I can hear Bruce Buffer screaming now. But which popular phrase is it? Is the human voice retaining its position as champion or has the text-to-speech technology come far enough to score the victory? These are questions ultimately answered by your top priorities. 

Of course, there is something to be said for the quality of a professionally trained, human voice actor. All things being equal, I’m sure this is still the preferred direction to go. The trouble is that all the things – the variables – are very often NOT equal. Budget and time are the two biggest and those could definitely have you looking for other solutions. The great thing is that there IS an alternative and that alternative is getting better by the day.


Whatever gap there is right now between human voice-over and text-to-speech technology will only shrink over time. There isn’t much better to get on the human side. Outside continuing developments in recording and production equipment, a human does what a human does. Whereas the AI technology in text-to-speech is a different animal entirely.

Computer voices continue to sound more human. The vocabulary continues to get more robust. What we can program a machine to do seems to be bordering on the infinite.
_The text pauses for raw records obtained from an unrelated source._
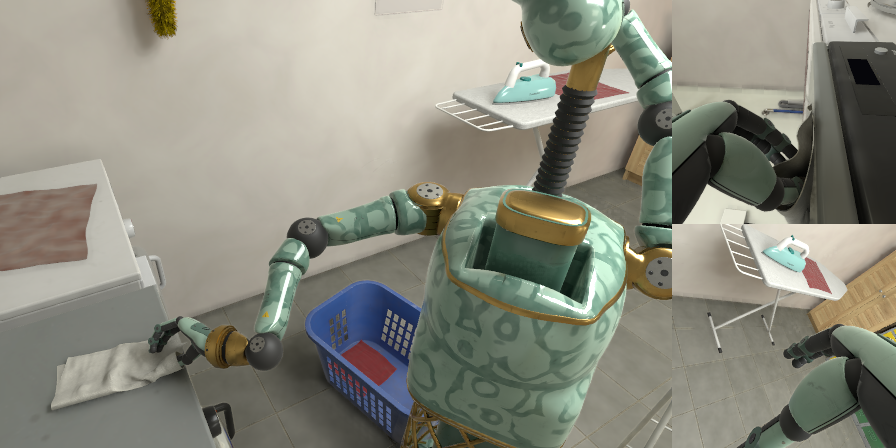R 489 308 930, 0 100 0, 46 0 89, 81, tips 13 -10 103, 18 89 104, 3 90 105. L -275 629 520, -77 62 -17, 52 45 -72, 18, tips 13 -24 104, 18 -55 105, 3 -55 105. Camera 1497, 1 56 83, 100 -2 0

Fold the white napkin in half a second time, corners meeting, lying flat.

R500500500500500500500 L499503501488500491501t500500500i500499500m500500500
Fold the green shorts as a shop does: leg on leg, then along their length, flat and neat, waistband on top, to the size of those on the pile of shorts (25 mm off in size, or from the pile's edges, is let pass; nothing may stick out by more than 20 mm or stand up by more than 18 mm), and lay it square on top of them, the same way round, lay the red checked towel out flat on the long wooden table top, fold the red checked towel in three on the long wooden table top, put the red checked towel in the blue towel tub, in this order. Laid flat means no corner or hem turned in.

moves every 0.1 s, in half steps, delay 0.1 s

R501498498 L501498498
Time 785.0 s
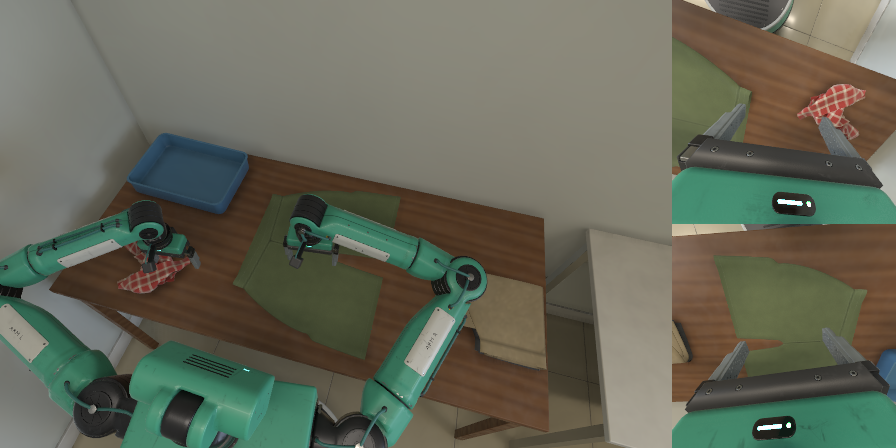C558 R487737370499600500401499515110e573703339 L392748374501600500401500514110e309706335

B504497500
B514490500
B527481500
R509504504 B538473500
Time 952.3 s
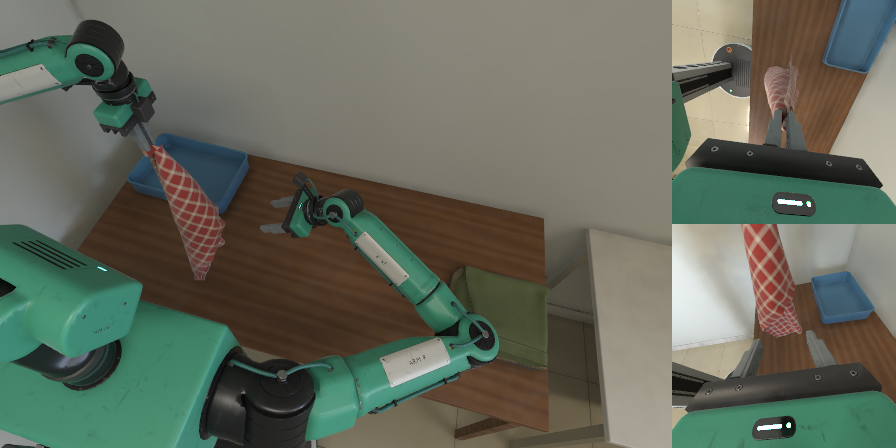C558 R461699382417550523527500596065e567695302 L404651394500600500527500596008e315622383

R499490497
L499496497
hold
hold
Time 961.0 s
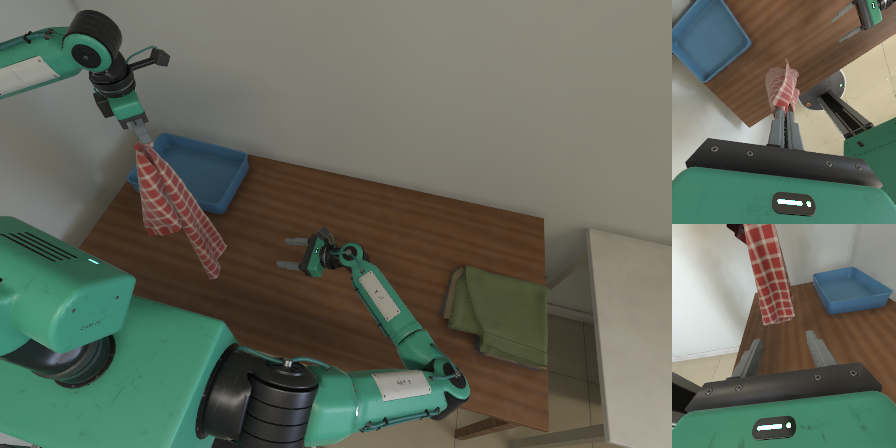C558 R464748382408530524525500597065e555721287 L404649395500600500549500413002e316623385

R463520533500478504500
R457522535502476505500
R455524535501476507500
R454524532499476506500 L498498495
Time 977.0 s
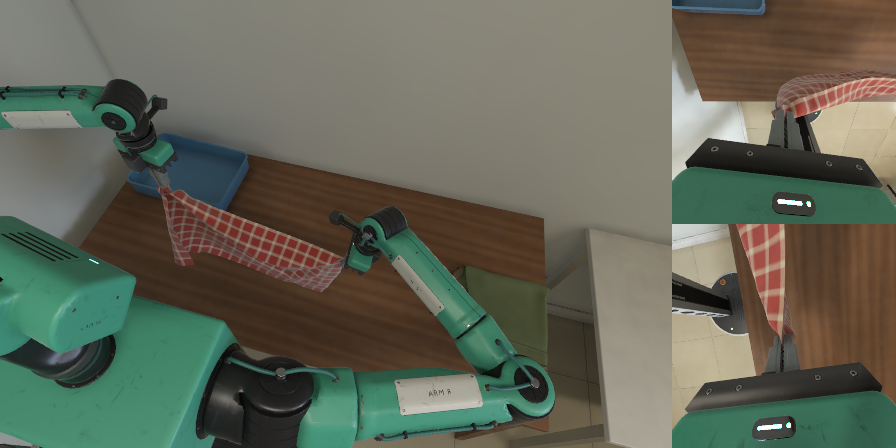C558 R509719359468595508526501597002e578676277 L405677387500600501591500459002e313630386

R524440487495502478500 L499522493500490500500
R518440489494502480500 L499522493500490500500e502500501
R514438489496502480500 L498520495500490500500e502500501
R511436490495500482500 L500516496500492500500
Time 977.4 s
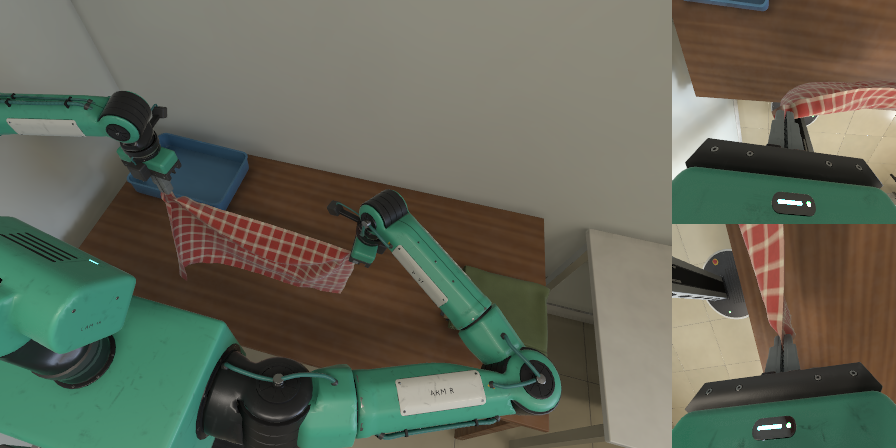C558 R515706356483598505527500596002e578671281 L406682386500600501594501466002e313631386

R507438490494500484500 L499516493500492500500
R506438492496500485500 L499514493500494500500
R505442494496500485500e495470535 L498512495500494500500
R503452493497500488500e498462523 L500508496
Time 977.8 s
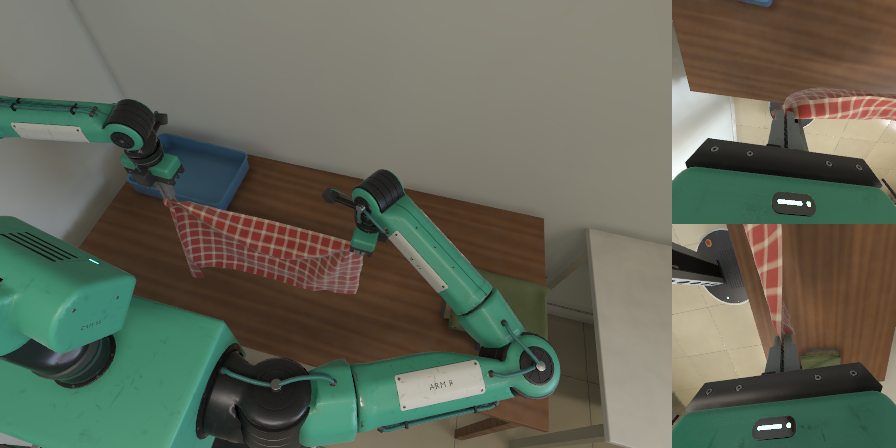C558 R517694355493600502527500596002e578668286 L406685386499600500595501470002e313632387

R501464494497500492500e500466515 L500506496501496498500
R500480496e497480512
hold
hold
This means at some point, distinguishing between a human voice and a machine-generated one may be nearly impossible. 

In 2016, Adobe introduced a program called VoCo that they dubbed “Photoshop for voices”. The app can basically imitate any human saying anything, even things the person never said. There are some scary implications there, similar to video deepfakes.
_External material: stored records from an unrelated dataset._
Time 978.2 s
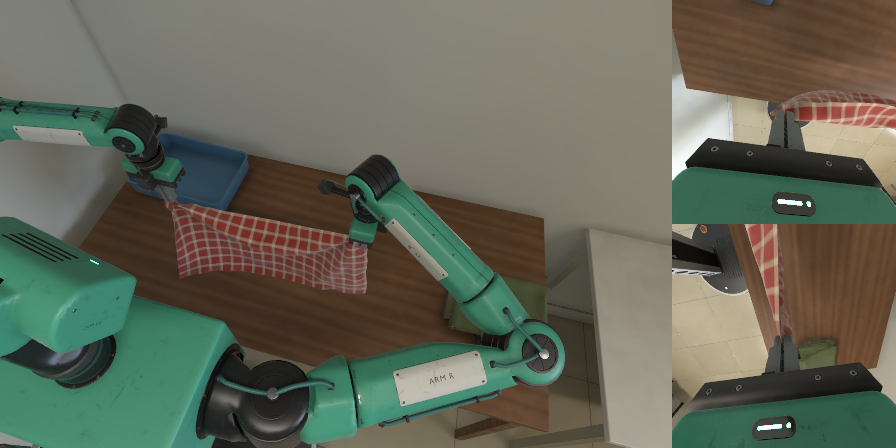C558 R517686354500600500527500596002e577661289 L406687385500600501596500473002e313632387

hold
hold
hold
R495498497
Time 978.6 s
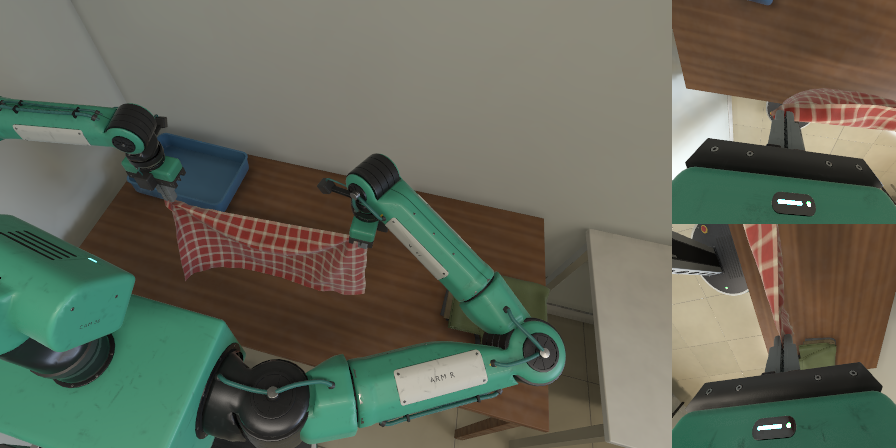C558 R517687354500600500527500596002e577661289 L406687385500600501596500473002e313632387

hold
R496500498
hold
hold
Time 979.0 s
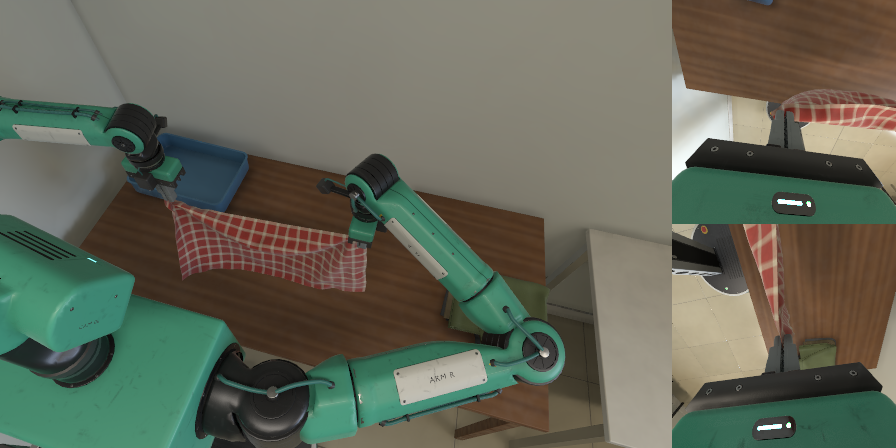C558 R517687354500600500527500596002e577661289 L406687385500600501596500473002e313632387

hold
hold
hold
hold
Not to be left out in the cold, Google and Microsoft are testing the waters with their own software and the Google product in particular –  called WaveNet – is a neural network modeled after real speech, and sounds like it.

See, I think there will always be a place for the human element. In fact, the colder and more digitized things get, there may even be a nostalgic push to keep humans involved. Whatever the case, I don’t foresee an eLearning landscape where human voiceovers no longer exist. However, I can see it being similar to online shopping versus in-person retail. The digital option becomes the much more common, even standard choice, but the in-person, human, is there for those who find it more appealing.

The machines will rise… they’ve already risen!